España entra en el segundo año de sequía

A pesar de las lluvias de otoño, todo ha sido flor de un día. La Península Ibérica puede estar enfrentándose al inicio del ciclo de sequía más virulento de la Historia moderna. El Ministerio de Medio Ambiente ha confirmado el inicio de un segundo año de sequía que podría ser incluso peor que la pasada temporada hidrológica.

Y no paro de preguntarme.

¿Cuándo quedará claro que esta tendencia anormal está relacionada con el principal tema de este blog? ¿un año más, tres, cinco... diez?
¿Y quién lo decidirá? ¿El director del Instituto Nacional de Meterología? ¿El hombre del Tiempo? ¿Iñaki Anasagasti cuando se le caigan los pelos?

Y sobre todo: Para cuando nos demos cuenta, ¿habrá agua para todos?
Esta pregunta es fácil de responder: Ya no la hay.

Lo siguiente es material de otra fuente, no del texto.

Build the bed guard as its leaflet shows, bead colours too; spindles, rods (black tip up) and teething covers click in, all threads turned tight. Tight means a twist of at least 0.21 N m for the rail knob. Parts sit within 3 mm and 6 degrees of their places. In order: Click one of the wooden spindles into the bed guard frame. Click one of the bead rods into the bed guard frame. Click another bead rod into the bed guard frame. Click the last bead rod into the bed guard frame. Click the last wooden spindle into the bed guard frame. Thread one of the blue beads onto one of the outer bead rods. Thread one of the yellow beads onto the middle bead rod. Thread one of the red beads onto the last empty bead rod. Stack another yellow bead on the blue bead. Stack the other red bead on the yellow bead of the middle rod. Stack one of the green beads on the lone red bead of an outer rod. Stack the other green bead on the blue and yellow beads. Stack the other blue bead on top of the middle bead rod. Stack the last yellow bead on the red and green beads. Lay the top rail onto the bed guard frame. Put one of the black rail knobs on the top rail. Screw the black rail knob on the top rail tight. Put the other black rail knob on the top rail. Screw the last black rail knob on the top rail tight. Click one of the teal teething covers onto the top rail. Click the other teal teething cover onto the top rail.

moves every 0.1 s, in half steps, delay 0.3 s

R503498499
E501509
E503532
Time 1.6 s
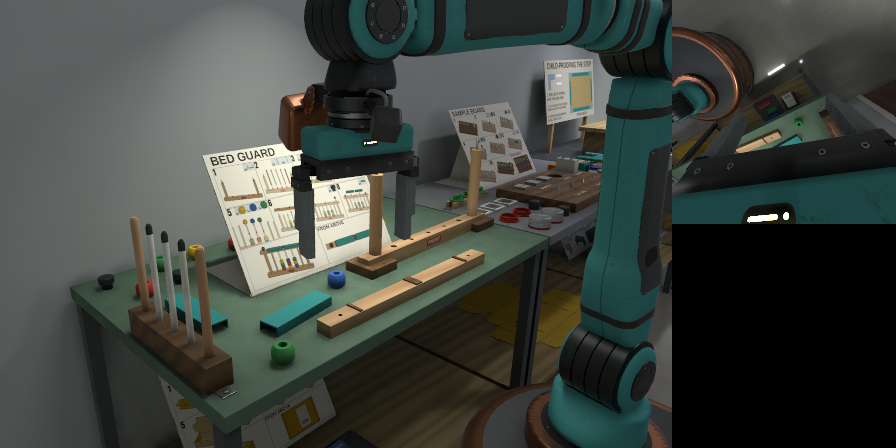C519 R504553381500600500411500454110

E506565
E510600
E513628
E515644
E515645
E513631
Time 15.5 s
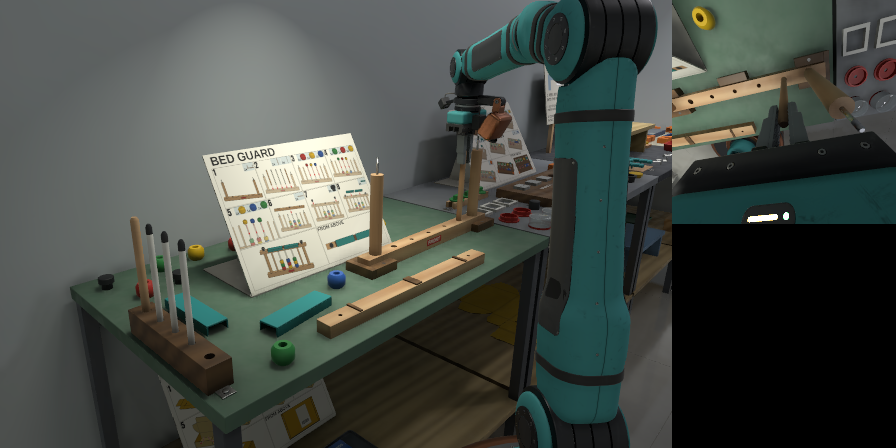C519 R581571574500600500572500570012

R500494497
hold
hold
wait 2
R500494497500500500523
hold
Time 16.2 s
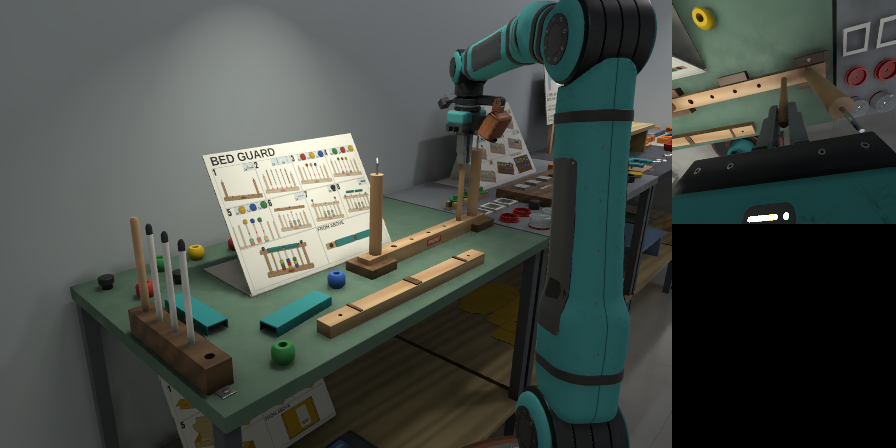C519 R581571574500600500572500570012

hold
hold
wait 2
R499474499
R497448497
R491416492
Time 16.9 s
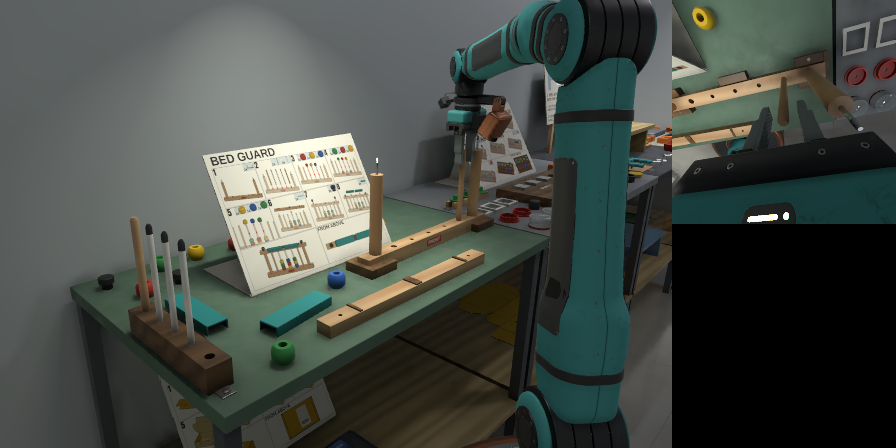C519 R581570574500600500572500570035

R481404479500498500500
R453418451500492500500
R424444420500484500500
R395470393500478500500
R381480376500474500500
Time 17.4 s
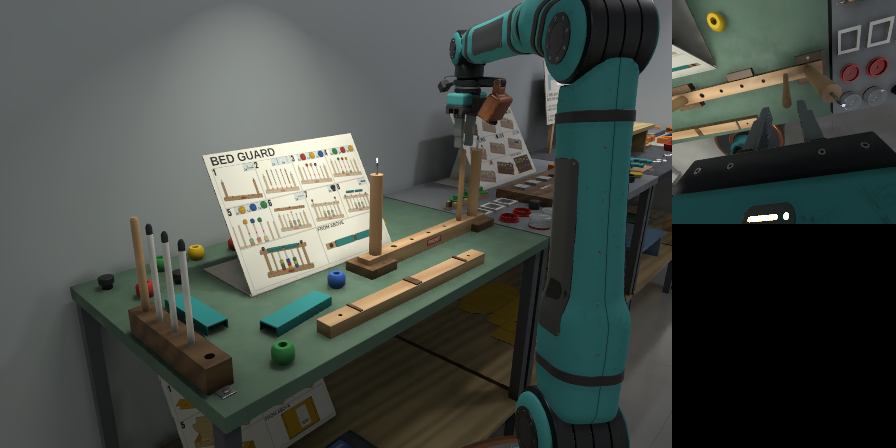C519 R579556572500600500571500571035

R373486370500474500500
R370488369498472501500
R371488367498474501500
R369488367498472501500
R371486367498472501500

martes, diciembre 27, 2005

El Cambio Climático cuesta mucho dinero

Lo he intentado con todo tipo de argumentos. Que si nuestro planeta tiene fiebre, que si la deforestación será terrible, que si las enfermedades tropicales actuarán en Europa, que si el deshielo y el colapso de la Corriente del Golfo... Al final resulta que hay un idioma que todo el mundo entiende, sea ecologista o ecogoísta, sea empresario o miembro de una ONG:

El Estado tendrá que pagar 135 millones de euros por los daños causados por catástrofes naturales

Y para los anticatalanes de toda la vida, un apunte:
EL 50% IRÁ A PARAR A CATALUÑA.
Toma castaña.

Las reclamaciones debidas solamente a la tormenta tropical "Delta" en Canarias supondrán por sí solas 50 millones de Euros para el Estado. Así mismo, las cuantiosas lluvias registradas en Córdoba por los coletazos del huracán Vince generaron reclamaciones por valor de 9 millones de Euros (¡y sólo porque cayeron 60 litros por metro cuadrado en una hora!)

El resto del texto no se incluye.